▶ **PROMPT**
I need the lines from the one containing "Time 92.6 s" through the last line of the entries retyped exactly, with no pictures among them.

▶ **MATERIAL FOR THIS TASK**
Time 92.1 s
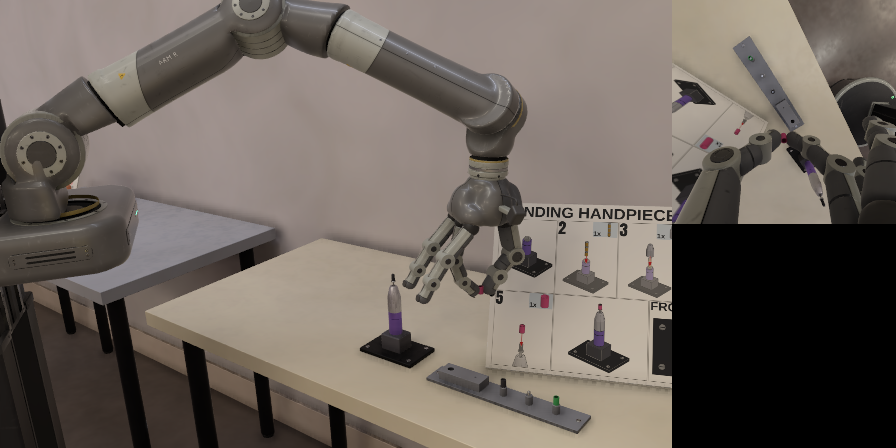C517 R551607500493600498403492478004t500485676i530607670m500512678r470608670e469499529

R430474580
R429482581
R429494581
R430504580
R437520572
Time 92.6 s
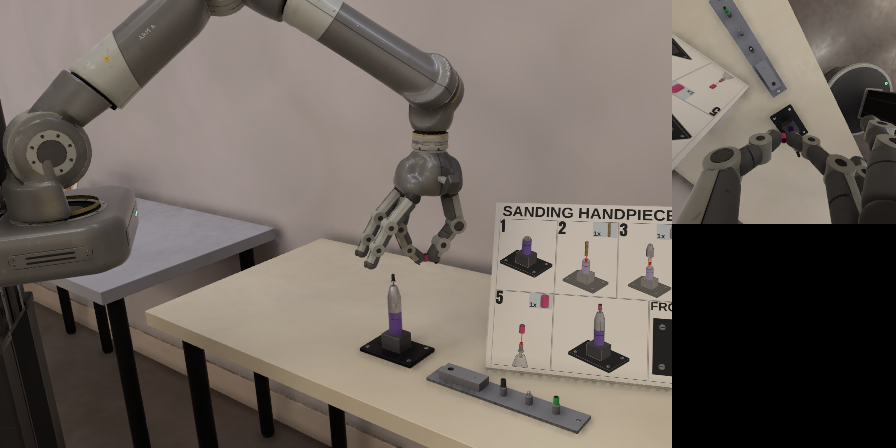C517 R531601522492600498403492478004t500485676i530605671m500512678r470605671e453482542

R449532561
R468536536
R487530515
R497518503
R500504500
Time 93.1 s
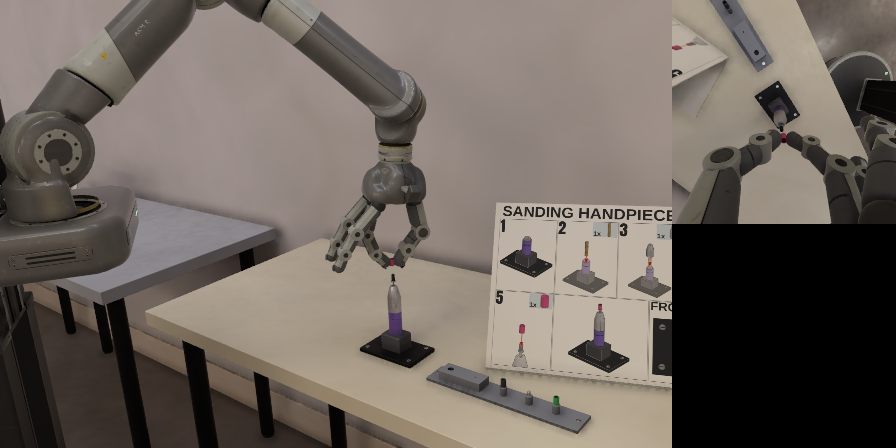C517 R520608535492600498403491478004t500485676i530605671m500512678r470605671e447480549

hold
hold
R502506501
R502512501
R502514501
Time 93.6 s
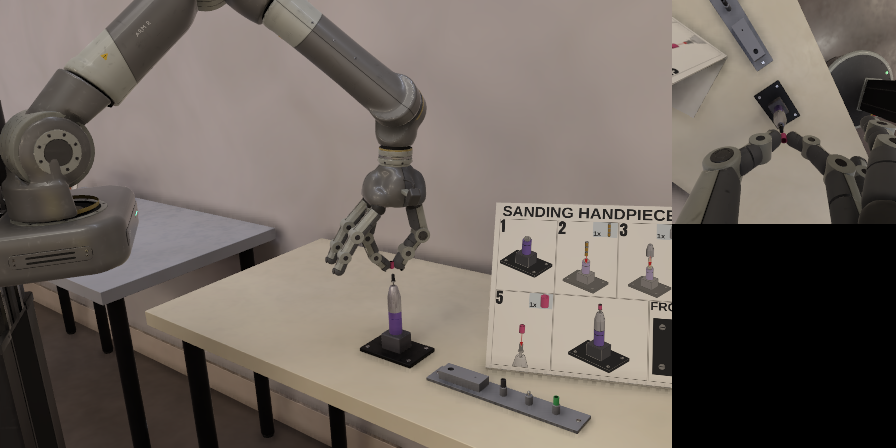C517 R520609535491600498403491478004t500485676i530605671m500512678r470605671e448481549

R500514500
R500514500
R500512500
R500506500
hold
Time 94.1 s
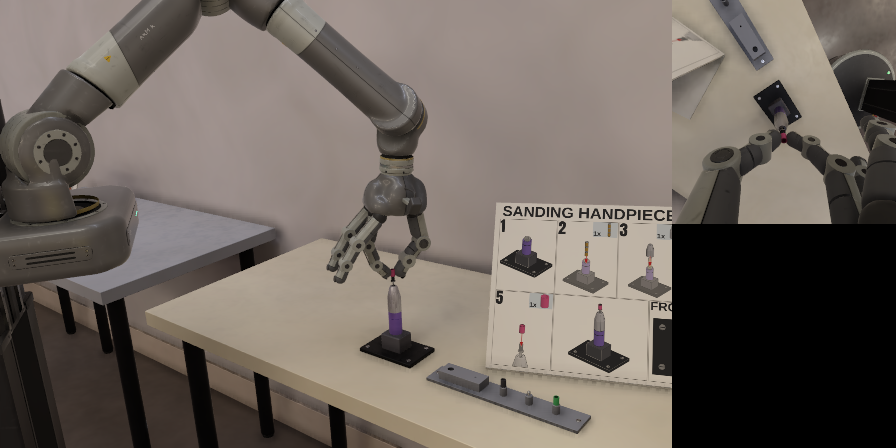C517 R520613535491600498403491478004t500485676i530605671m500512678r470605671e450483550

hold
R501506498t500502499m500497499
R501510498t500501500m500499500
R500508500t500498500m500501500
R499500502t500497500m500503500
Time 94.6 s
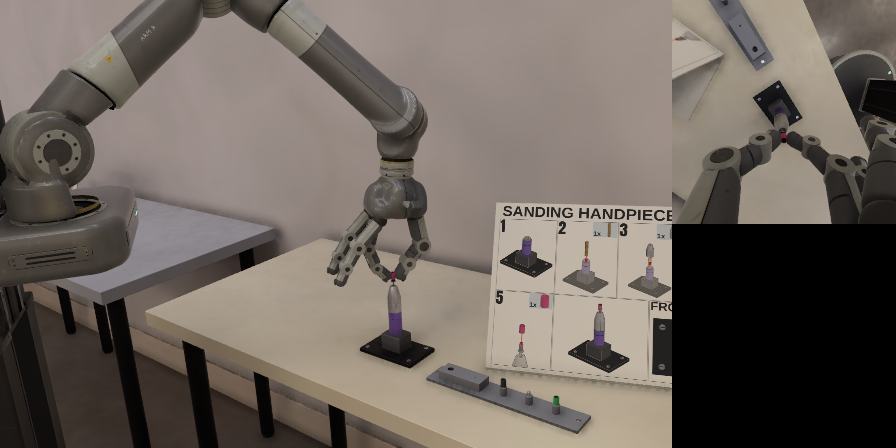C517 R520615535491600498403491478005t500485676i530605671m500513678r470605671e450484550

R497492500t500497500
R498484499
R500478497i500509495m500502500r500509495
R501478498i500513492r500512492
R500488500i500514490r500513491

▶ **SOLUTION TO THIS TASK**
Time 92.6 s
C517 R531601522492600498403492478004t500485676i530605671m500512678r470605671e453482542

R449532561
R468536536
R487530515
R497518503
R500504500
Time 93.1 s
C517 R520608535492600498403491478004t500485676i530605671m500512678r470605671e447480549

hold
hold
R502506501
R502512501
R502514501
Time 93.6 s
C517 R520609535491600498403491478004t500485676i530605671m500512678r470605671e448481549

R500514500
R500514500
R500512500
R500506500
hold
Time 94.1 s
C517 R520613535491600498403491478004t500485676i530605671m500512678r470605671e450483550

hold
R501506498t500502499m500497499
R501510498t500501500m500499500
R500508500t500498500m500501500
R499500502t500497500m500503500
Time 94.6 s
C517 R520615535491600498403491478005t500485676i530605671m500513678r470605671e450484550

R497492500t500497500
R498484499
R500478497i500509495m500502500r500509495
R501478498i500513492r500512492
R500488500i500514490r500513491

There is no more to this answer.